Brian Lunn (1893–1956) was a British writer. He was born in Bloomsbury, London to Methodist parents. He had a somewhat Puritanical upbringing, his father Henry Simpson Lunn (1859-1939, founder of Lunn's Travel agency that would become Lunn Poly) having strong religious beliefs which were in conflict with his talent as a businessman. Arnold Lunn and Hugh Kingsmill were his brothers. His most important work as a writer was 'Switchback', his autobiography published in 1948. Its highlight is Brian's description of a mental breakdown he had while serving in Mesopotamia in the 11th Black Watch. The onset of his breakdown was described as follows: 'Men and beasts passed through the haze, black outlines; a troup of mules with Indian driver was a stately silhouette; shambling after them a bucket-carrying menial with tousled turban and bedraggled shirt flapping round flexed knees was an immortal grotesque, raised above the plane of human need and anxiety.
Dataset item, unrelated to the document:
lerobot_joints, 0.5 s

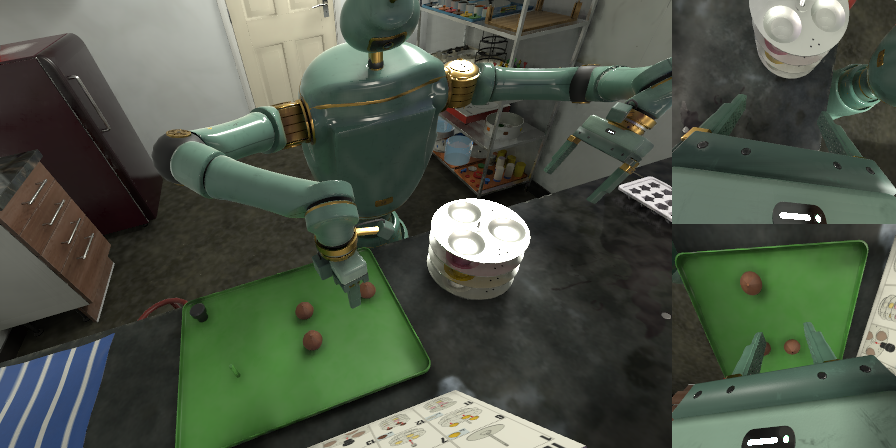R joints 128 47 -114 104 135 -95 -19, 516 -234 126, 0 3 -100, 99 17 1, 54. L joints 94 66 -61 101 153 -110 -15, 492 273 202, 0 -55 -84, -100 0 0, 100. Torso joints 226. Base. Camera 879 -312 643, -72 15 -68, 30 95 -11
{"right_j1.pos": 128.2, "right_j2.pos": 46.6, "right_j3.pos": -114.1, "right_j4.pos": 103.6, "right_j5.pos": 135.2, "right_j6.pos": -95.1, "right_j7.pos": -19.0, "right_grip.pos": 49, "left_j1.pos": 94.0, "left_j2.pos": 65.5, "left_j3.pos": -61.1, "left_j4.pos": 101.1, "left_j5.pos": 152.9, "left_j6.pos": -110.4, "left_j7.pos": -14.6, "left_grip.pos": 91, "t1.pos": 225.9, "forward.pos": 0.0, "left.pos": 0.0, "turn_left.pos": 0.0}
The Platonic Idea, as interpreted by Schopenhauer, the basis of art. Removed from all appeal to the will, the horrible was transmuted into the beautiful. He was, in fact, a sanitary man staggering back from a punishment fatigue; constantly in trouble, he would incur more fatigues, with stoppages of pay, staggering in the bog of inefficiency under implacable authority. ' '...I looked along the river banks - tents and incinerators, horses and mules, soldiers, native and European, a complex of endeavour in an enterprise as unreal as all the day-to-day needs and anxieties and discomforts, ambitions and humiliations of each individual, were real.' ‘Unreal? The word came back to me as a sudden illumination. That was it, it was all a staged show.' The delusions which accompanied this insight were hardly more absurd than the futilities of war. His other books were a biography of Martin Luther, a travel guide to Belgium and a history of the Rothschild family. "Salvation Dynasty" was Brian Lunn's account of the Salvation Army's founders.